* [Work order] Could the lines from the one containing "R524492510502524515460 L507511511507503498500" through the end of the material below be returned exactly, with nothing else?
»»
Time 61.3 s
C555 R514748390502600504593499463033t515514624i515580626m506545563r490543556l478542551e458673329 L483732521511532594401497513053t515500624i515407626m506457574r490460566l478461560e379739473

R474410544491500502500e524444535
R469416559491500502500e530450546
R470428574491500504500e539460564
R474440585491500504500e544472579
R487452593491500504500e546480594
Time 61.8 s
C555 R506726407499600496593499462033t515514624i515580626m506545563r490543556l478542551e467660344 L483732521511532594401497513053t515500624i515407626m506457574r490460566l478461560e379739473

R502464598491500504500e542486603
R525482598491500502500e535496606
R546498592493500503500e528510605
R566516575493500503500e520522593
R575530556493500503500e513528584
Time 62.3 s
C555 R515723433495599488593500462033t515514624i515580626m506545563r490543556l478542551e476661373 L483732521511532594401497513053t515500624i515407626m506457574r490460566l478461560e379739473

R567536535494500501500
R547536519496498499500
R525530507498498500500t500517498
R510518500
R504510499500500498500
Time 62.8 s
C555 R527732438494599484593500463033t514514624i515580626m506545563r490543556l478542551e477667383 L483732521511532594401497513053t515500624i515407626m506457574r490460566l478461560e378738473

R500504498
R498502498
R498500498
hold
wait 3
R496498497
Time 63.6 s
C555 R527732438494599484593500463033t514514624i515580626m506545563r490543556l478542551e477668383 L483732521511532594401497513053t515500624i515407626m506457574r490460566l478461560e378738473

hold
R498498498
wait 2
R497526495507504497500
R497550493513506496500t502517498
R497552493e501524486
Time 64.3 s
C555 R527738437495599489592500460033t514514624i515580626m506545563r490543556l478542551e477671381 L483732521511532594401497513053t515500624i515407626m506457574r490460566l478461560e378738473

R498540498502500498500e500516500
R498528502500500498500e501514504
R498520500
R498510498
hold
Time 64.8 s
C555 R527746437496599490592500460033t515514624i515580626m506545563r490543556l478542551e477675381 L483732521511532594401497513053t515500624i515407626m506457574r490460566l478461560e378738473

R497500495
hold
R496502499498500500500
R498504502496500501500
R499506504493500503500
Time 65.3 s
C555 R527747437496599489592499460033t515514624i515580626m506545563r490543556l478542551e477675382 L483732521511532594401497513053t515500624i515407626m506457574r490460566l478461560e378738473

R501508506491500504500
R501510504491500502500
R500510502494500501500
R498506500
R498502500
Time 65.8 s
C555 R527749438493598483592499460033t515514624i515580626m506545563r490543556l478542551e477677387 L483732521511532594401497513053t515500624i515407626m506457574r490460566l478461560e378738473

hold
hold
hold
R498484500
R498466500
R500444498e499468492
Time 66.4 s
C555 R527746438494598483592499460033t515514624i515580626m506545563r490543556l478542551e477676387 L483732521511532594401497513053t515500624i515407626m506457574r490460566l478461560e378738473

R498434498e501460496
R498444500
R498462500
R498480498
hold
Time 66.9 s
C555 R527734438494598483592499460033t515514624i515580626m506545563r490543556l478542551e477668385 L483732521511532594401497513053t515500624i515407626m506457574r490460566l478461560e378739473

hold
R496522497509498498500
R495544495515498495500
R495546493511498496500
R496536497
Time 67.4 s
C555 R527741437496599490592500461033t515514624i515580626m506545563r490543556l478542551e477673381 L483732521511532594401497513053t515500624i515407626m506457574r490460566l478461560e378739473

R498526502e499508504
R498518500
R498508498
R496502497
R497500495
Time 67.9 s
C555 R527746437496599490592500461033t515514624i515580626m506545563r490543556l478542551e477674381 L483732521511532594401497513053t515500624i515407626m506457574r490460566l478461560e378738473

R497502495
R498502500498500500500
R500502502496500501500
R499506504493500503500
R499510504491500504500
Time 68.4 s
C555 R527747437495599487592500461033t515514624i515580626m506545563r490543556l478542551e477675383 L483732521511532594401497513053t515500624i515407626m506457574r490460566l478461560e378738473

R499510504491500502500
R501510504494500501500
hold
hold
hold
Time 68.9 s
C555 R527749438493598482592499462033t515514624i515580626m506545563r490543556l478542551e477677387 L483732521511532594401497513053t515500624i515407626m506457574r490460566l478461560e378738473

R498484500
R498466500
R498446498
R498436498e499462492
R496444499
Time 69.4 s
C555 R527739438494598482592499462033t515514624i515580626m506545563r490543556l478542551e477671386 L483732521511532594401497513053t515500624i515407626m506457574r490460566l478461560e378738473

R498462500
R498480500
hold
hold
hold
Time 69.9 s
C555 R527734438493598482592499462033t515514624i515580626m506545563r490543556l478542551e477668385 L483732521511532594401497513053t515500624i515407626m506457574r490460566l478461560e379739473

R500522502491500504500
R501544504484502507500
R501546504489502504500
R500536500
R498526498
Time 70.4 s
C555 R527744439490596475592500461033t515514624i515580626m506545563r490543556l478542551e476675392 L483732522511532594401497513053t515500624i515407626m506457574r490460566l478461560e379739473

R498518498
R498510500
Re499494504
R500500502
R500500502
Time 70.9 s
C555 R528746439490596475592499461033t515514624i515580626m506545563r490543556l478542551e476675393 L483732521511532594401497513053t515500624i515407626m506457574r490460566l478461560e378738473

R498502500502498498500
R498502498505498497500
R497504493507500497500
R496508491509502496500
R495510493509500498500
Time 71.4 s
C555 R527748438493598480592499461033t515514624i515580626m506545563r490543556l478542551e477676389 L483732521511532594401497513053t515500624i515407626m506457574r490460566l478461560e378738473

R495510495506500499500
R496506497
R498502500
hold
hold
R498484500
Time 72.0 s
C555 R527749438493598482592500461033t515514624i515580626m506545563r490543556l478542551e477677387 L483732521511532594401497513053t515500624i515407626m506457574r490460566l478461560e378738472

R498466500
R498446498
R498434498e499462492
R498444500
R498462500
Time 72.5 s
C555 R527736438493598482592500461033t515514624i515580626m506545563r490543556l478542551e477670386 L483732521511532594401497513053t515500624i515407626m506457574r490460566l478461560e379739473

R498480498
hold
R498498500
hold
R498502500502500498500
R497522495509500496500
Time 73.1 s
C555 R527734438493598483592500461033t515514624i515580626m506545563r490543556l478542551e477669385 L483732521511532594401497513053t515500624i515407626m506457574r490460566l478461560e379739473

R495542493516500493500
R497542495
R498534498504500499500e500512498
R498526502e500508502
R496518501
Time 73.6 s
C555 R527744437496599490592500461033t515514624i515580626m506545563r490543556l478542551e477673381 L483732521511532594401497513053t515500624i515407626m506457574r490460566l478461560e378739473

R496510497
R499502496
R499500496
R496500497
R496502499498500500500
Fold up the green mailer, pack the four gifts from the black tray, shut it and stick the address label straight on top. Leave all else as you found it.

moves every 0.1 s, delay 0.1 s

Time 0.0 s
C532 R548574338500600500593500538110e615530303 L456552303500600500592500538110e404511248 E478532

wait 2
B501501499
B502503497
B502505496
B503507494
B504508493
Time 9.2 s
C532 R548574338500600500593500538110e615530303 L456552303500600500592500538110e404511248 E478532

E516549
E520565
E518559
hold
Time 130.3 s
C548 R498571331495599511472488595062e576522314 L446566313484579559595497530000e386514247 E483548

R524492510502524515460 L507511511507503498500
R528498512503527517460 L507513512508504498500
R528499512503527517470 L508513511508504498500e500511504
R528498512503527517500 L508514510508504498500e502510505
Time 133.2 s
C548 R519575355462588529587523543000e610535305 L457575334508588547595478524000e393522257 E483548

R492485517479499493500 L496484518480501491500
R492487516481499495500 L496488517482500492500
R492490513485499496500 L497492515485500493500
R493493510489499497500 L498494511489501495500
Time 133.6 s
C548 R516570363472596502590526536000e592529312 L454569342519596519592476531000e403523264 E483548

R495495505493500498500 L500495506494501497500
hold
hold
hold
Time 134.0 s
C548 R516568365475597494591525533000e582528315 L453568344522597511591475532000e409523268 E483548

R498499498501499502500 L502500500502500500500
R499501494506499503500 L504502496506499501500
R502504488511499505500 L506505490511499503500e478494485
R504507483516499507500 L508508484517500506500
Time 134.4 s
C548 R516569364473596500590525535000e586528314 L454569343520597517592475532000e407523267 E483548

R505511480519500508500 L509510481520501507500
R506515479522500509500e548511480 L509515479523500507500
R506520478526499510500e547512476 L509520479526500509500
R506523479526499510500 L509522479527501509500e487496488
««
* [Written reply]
R524492510502524515460 L507511511507503498500
R528498512503527517460 L507513512508504498500
R528499512503527517470 L508513511508504498500e500511504
R528498512503527517500 L508514510508504498500e502510505
Time 133.2 s
C548 R519575355462588529587523543000e610535305 L457575334508588547595478524000e393522257 E483548

R492485517479499493500 L496484518480501491500
R492487516481499495500 L496488517482500492500
R492490513485499496500 L497492515485500493500
R493493510489499497500 L498494511489501495500
Time 133.6 s
C548 R516570363472596502590526536000e592529312 L454569342519596519592476531000e403523264 E483548

R495495505493500498500 L500495506494501497500
hold
hold
hold
Time 134.0 s
C548 R516568365475597494591525533000e582528315 L453568344522597511591475532000e409523268 E483548

R498499498501499502500 L502500500502500500500
R499501494506499503500 L504502496506499501500
R502504488511499505500 L506505490511499503500e478494485
R504507483516499507500 L508508484517500506500
Time 134.4 s
C548 R516569364473596500590525535000e586528314 L454569343520597517592475532000e407523267 E483548

R505511480519500508500 L509510481520501507500
R506515479522500509500e548511480 L509515479523500507500
R506520478526499510500e547512476 L509520479526500509500
R506523479526499510500 L509522479527501509500e487496488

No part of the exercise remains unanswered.